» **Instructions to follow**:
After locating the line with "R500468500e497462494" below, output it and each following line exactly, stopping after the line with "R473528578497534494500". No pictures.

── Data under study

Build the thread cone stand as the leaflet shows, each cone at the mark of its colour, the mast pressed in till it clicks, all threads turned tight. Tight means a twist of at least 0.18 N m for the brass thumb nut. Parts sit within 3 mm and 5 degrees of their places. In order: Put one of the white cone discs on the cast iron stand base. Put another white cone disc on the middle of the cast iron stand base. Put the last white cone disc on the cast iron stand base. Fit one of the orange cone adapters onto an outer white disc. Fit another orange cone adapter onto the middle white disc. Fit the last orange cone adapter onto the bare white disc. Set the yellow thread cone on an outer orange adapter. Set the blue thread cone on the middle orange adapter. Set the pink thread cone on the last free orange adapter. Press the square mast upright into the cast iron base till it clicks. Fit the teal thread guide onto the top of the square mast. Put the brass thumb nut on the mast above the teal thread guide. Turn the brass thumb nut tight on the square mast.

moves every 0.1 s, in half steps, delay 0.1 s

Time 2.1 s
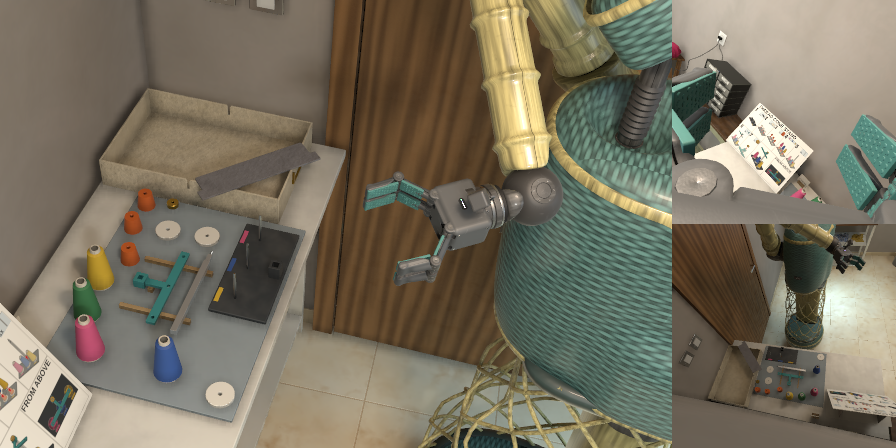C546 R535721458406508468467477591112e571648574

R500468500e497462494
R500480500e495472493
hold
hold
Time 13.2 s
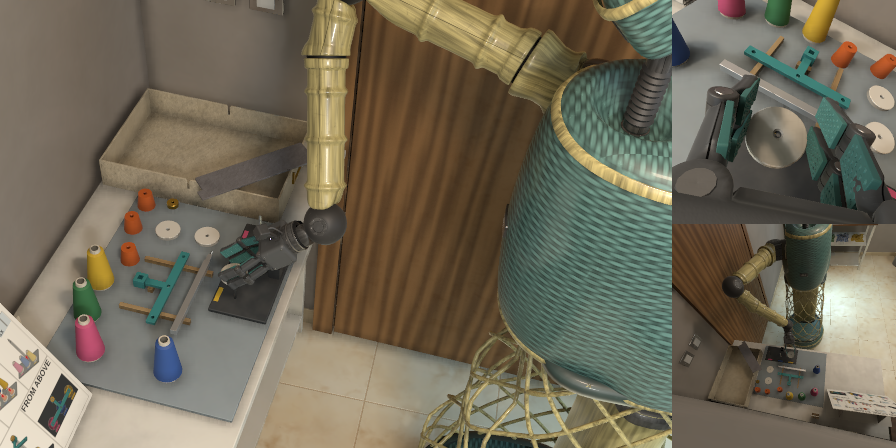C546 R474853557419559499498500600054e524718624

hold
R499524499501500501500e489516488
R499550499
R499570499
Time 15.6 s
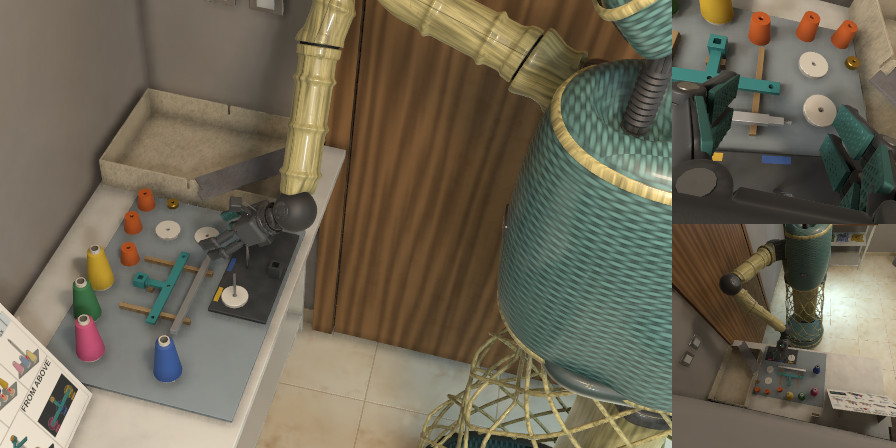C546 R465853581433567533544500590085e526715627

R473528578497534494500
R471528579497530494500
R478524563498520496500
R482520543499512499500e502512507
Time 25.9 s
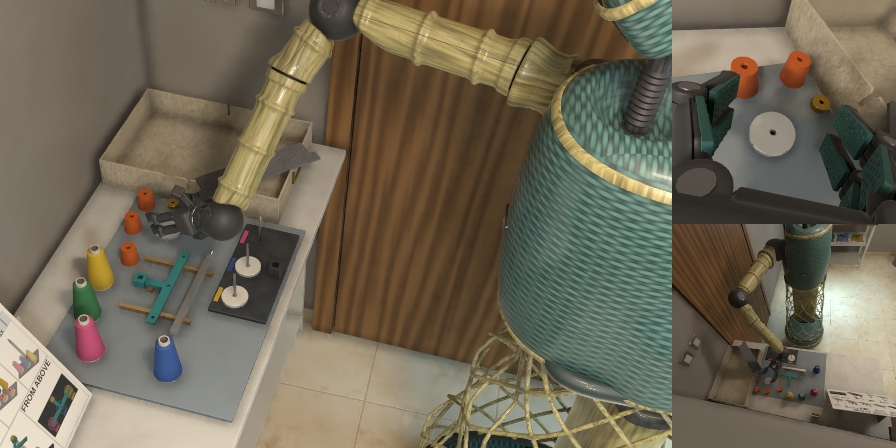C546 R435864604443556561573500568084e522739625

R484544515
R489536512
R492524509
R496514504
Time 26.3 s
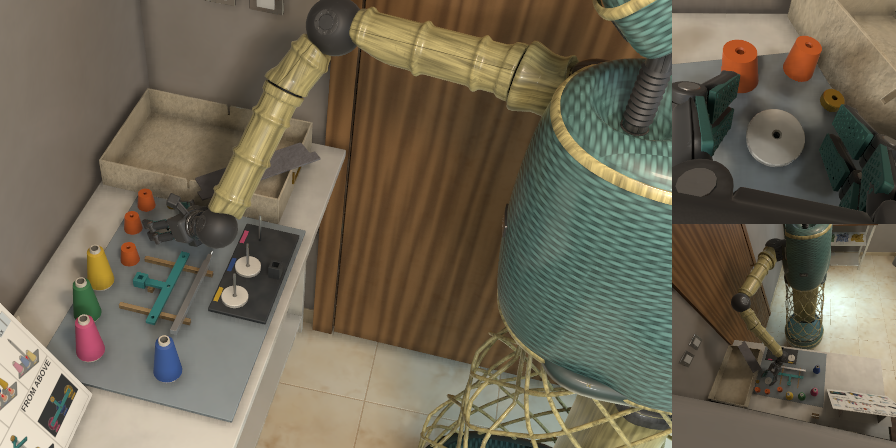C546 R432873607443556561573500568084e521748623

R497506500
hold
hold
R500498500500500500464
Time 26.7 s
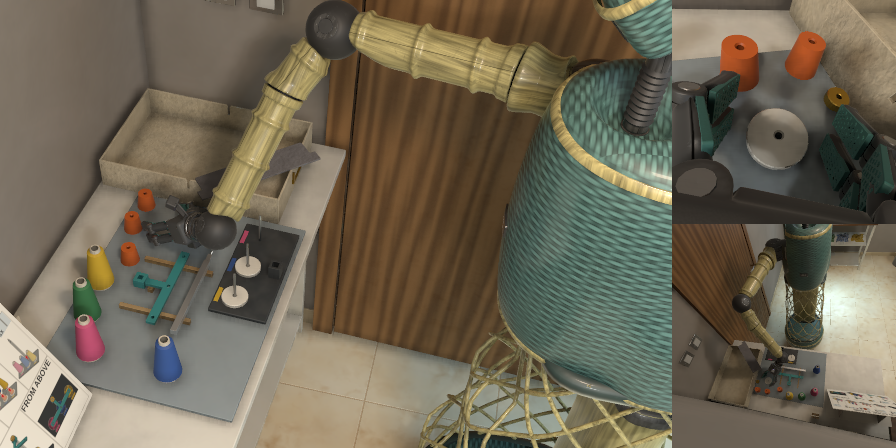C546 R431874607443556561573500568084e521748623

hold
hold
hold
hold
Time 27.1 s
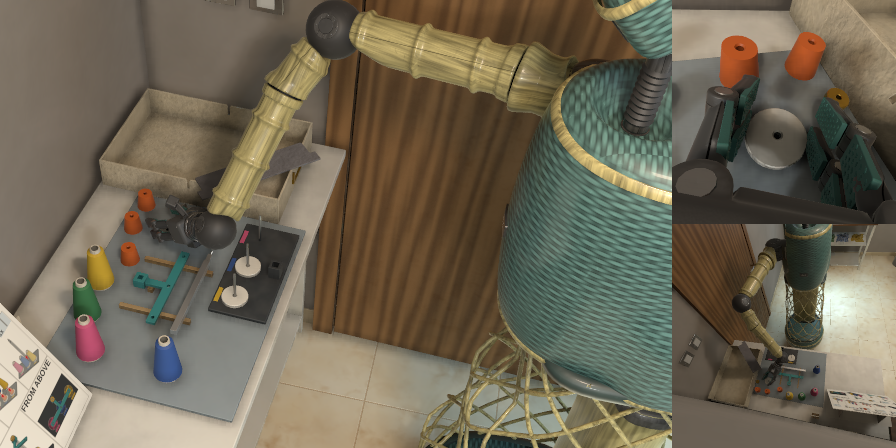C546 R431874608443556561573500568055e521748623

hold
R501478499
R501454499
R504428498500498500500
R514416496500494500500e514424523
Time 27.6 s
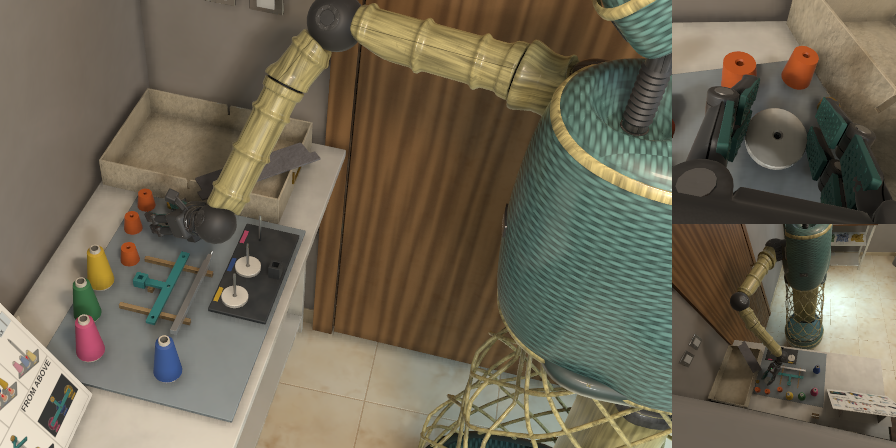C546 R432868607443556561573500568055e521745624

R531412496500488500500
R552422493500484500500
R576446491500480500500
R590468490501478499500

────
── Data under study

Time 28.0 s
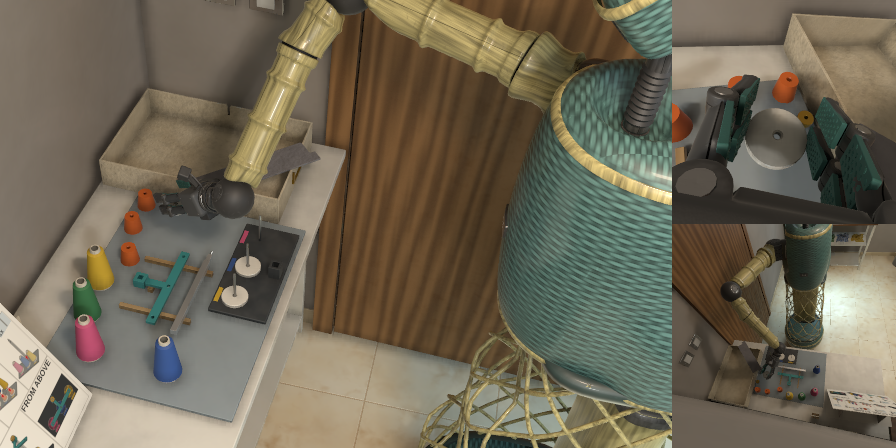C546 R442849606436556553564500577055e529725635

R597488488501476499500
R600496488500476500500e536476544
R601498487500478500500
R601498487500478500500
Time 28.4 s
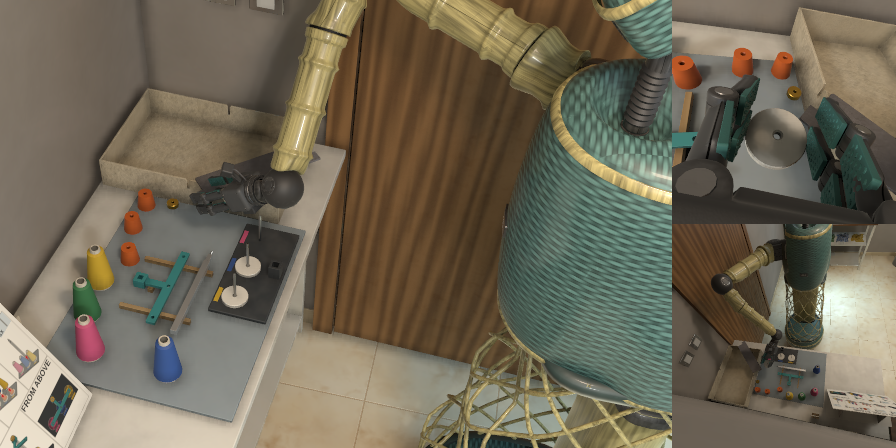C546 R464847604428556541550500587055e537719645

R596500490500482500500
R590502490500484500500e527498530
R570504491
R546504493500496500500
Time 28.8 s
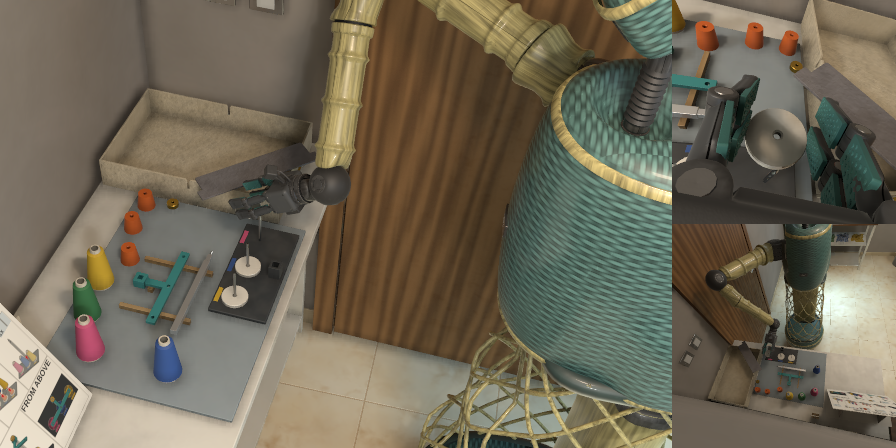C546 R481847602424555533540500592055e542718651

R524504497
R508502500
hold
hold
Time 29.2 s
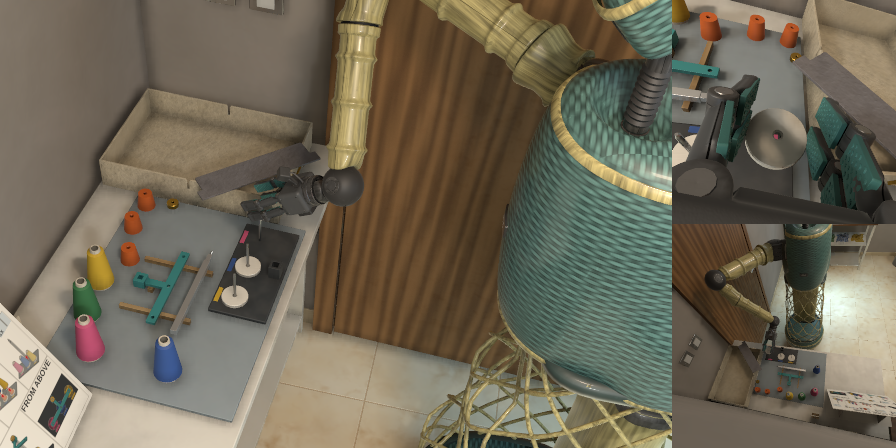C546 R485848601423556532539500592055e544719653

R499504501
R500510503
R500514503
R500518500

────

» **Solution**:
R500468500e497462494
R500480500e495472493
hold
hold
Time 13.2 s
C546 R474853557419559499498500600054e524718624

hold
R499524499501500501500e489516488
R499550499
R499570499
Time 15.6 s
C546 R465853581433567533544500590085e526715627

R473528578497534494500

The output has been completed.